BL Research Bureau

The Indian equity benchmark indices, after opening with a gap-up, could not rally and have started moving south. Both the indices have given up the intraday gains and are now trading lower by around 0.5 per cent each. This is despite the Asian market signaling positive cues i.e. the Nikkei 225 gained 0.5 per cent whereas the Hang Seng is up by 0.4 per cent for the day.

Following a decline in the index, the market breadth of Nifty 50 has turned bearish i.e. the advance-decline ratio stands at 16-34. As the market is down, the volatility has shot up as indicated by the volatility index – India VIX – which is up by a little over 9 per cent to 22.97.

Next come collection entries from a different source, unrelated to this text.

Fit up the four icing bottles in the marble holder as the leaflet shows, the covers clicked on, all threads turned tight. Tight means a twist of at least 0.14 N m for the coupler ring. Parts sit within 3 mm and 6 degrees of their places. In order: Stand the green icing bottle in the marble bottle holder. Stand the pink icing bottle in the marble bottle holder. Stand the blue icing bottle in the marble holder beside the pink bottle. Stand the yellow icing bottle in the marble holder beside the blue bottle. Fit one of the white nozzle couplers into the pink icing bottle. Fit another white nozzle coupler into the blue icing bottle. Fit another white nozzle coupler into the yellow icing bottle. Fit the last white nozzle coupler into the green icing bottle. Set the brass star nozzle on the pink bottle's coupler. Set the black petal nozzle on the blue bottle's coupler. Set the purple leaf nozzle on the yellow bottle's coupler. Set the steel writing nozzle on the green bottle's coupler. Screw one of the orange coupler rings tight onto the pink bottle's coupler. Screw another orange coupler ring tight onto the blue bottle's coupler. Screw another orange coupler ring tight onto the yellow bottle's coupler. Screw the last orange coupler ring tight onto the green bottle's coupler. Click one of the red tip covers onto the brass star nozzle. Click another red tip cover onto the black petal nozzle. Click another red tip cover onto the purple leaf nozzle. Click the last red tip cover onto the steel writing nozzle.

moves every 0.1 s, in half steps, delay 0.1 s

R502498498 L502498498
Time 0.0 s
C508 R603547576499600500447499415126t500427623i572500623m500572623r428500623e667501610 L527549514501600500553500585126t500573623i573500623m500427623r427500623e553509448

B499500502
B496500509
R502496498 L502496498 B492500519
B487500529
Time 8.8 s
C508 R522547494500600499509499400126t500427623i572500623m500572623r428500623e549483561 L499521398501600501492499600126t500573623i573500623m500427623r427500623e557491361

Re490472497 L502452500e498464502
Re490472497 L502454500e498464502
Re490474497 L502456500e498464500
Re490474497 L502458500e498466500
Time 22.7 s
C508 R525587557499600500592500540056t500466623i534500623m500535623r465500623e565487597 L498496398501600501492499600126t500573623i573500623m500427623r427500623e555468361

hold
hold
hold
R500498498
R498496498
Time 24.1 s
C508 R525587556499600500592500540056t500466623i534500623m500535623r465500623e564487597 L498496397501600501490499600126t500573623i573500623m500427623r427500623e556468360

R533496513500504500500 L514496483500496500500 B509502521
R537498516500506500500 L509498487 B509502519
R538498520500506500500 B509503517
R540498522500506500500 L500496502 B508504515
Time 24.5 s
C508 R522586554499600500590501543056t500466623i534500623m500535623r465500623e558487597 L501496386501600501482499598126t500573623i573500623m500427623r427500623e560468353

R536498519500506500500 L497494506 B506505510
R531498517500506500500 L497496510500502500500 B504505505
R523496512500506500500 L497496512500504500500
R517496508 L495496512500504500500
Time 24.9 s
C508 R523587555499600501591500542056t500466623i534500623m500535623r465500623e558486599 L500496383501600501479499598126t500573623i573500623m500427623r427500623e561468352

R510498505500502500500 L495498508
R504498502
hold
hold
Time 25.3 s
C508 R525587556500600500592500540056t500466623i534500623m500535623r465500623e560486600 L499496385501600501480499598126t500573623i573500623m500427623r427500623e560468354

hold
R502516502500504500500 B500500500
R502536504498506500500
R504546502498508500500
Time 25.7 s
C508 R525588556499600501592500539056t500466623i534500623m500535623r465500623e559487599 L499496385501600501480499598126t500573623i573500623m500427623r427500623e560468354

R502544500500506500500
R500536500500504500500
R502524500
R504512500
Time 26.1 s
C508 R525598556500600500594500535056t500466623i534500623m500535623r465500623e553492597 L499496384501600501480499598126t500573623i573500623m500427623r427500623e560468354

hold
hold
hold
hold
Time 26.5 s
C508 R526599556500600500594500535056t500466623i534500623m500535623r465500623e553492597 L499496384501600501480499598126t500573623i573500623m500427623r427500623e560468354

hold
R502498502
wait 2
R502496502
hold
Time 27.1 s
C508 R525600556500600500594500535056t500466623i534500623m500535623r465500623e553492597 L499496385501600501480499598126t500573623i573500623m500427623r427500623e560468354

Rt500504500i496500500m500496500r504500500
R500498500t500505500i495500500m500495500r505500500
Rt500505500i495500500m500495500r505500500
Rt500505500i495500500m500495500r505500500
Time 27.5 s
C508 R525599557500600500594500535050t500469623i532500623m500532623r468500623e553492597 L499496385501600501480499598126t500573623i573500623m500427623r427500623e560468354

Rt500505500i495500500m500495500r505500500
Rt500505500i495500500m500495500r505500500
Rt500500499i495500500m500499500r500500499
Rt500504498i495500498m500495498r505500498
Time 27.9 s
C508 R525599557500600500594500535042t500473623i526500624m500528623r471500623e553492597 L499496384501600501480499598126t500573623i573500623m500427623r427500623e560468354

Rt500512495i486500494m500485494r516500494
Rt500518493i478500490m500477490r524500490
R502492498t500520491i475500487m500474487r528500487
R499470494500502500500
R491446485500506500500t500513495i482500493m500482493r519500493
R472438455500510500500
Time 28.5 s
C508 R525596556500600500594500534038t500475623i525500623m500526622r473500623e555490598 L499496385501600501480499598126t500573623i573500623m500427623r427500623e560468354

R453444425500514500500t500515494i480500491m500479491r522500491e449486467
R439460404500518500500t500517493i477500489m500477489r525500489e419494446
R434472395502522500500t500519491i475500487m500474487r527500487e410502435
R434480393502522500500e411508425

The mid-cap and the small-cap indices too have lost between 0.6 per cent and 1.1 per cent. Among the sectoral indices, the Nifty PSU bank index is the top gainer, up by nearly 2 per cent even though most of the sectoral indices are in the red. The Nifty pharma index is the top loser, down by 1.3 per cent.

Like the Nifty 50 spot index, the November futures of the index begun the session higher at 13,130 versus its previous close of 13,062. But after marking an intraday high of 13,137, the contract started to decline. As a result, it slipped below yesterday’s closing level and is currently testing the key support of 13,000. A breach of this level can intensify the rally. But since the overall trend is bullish, one can wait for confirmation to initiate fresh short positions even though the intraday trend looks bearish.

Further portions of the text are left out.